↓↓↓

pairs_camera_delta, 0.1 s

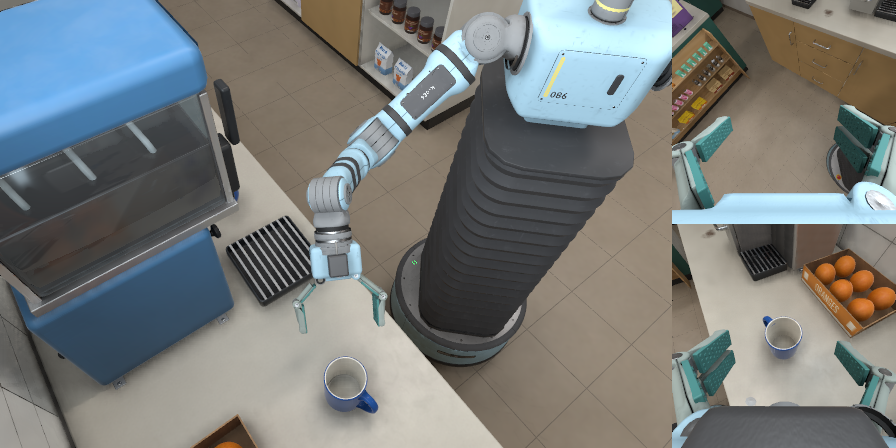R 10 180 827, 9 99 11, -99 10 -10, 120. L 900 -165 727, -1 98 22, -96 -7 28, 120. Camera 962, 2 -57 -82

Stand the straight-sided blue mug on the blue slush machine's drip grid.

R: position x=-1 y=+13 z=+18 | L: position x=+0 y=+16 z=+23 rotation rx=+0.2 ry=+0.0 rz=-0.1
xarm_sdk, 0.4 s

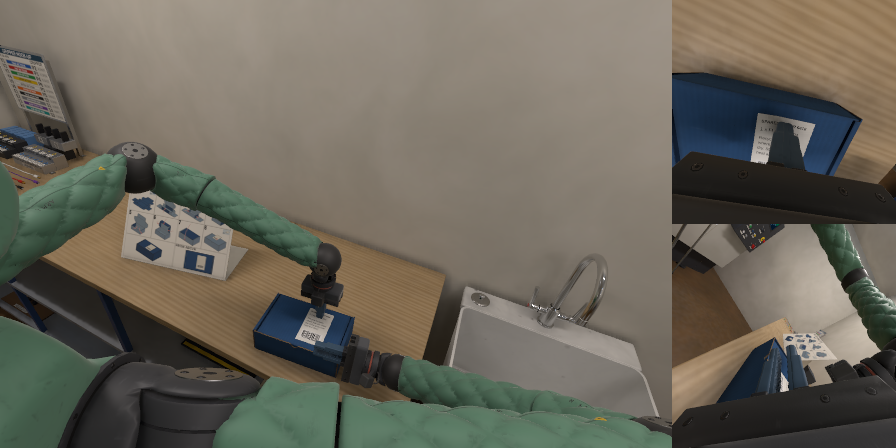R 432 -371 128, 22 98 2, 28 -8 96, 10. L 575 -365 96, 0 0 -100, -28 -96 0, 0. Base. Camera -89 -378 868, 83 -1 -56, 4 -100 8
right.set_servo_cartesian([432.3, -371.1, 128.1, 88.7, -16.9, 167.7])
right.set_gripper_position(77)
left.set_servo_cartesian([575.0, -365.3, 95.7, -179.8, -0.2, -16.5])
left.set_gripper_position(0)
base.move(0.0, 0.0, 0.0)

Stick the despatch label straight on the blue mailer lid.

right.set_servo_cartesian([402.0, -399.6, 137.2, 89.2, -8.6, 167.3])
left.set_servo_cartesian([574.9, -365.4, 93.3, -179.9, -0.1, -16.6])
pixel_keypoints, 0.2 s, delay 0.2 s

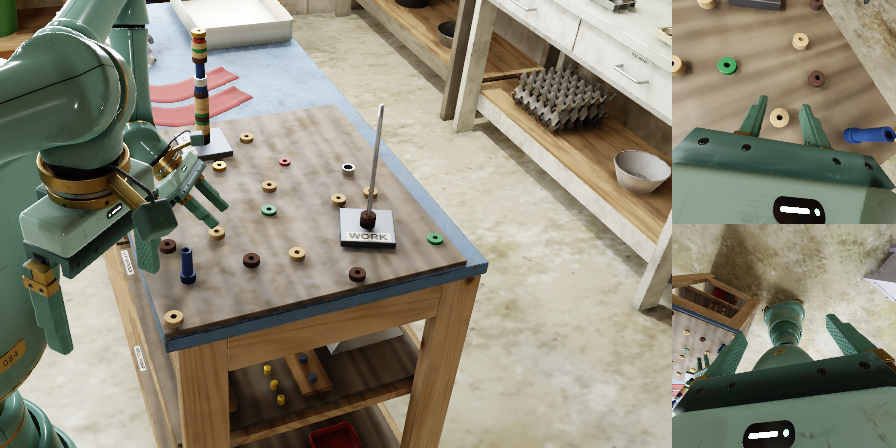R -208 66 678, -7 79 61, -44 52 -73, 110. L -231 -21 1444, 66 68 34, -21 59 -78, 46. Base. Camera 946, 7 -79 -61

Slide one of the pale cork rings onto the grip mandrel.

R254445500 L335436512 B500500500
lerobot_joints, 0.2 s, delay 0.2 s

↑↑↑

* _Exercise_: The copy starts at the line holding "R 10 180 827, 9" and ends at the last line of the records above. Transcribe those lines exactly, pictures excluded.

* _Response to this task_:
R 10 180 827, 9 99 11, -99 10 -10, 120. L 900 -165 727, -1 98 22, -96 -7 28, 120. Camera 962, 2 -57 -82

Stand the straight-sided blue mug on the blue slush machine's drip grid.

R: position x=-1 y=+13 z=+18 | L: position x=+0 y=+16 z=+23 rotation rx=+0.2 ry=+0.0 rz=-0.1
xarm_sdk, 0.4 s

R 432 -371 128, 22 98 2, 28 -8 96, 10. L 575 -365 96, 0 0 -100, -28 -96 0, 0. Base. Camera -89 -378 868, 83 -1 -56, 4 -100 8
right.set_servo_cartesian([432.3, -371.1, 128.1, 88.7, -16.9, 167.7])
right.set_gripper_position(77)
left.set_servo_cartesian([575.0, -365.3, 95.7, -179.8, -0.2, -16.5])
left.set_gripper_position(0)
base.move(0.0, 0.0, 0.0)

Stick the despatch label straight on the blue mailer lid.

right.set_servo_cartesian([402.0, -399.6, 137.2, 89.2, -8.6, 167.3])
left.set_servo_cartesian([574.9, -365.4, 93.3, -179.9, -0.1, -16.6])
pixel_keypoints, 0.2 s, delay 0.2 s

R -208 66 678, -7 79 61, -44 52 -73, 110. L -231 -21 1444, 66 68 34, -21 59 -78, 46. Base. Camera 946, 7 -79 -61

Slide one of the pale cork rings onto the grip mandrel.

R254445500 L335436512 B500500500
lerobot_joints, 0.2 s, delay 0.2 s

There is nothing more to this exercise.